One Map Does Not Fit All: Evaluating Multi-Modal Medical Image Explanation


Weina Jin, Medical Imaging Analysis Lab, School of Computing Science, Simon Fraser University

Xiaoxiao Li, Department of Electrical and Computer Engineering, The University of British Columbia

Ghassan Hamarneh, Medical Imaging Analysis Lab, School of Computing Science, Simon Fraser University



Being able to explain the prediction to clinical end-users is a necessity to leverage the power of AI models for clinical decision support. For medical images, saliency maps are the most common form of explanation. The maps highlight important features for AI model’s prediction. Although many saliency map methods have been proposed, it is unknown how well they perform on explaining decisions on multi-modal medical images, where each modality/channel carries distinct clinical meanings of the same underlying biomedical phenomenon.

Understanding such modality-dependent features is essential for clinical users’ interpretation of AI decisions.
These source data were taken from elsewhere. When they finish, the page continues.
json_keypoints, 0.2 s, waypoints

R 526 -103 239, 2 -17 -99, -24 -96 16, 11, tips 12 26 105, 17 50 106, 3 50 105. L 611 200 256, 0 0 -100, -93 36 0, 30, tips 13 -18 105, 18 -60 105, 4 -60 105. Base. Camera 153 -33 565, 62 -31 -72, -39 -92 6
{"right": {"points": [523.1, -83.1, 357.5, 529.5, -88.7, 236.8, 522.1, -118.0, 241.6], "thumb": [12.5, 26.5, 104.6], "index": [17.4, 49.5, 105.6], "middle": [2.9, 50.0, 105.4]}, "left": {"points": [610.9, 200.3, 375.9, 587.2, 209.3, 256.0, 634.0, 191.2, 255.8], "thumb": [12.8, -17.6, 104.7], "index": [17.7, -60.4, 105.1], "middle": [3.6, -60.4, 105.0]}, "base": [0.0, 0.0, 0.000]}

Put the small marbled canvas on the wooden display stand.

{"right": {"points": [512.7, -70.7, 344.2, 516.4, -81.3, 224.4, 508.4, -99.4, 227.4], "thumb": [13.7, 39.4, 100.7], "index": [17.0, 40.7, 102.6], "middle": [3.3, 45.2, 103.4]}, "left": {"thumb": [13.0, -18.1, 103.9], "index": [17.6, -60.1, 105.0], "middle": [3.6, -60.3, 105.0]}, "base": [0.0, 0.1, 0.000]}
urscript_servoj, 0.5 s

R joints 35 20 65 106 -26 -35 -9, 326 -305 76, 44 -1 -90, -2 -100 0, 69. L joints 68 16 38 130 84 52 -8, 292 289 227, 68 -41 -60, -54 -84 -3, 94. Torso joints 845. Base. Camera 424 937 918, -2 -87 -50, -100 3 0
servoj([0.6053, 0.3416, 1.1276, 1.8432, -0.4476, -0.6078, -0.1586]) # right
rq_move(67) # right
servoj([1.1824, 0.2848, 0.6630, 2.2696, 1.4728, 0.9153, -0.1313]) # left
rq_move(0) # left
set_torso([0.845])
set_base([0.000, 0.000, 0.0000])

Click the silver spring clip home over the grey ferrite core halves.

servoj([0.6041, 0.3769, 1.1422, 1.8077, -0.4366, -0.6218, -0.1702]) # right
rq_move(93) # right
However, we don’t know whether existing saliency maps can still fulfill the particular clinical requirements on multi-modal images. Therefore, we would like to propose this clinically-motivated requirement to the technical community: The need for modality-specific explanations that are aligned with clinical prior knowledge, or simply: multi-modal explanation.


As a primary step toward this direction, in this work, we propose evaluation metrics and conduct experiments on existing saliency map methods regarding their multi-modal explanation property. We included 16 commonly used methods in the evaluation, that cover activation-based, gradient-based, and perturbation-based explainable AI approaches.

The evaluation was conducted on a brain tumor classification task and two datasets: one is Brats dataset which is from real-patients, and the other is a synthetic dataset where we have a better control of the ground-truth.

With the generated saliency maps, we first conducted a doctor user study to seek doctor’s clinical requirements and rating on the saliency maps generated on multi-modal MRI.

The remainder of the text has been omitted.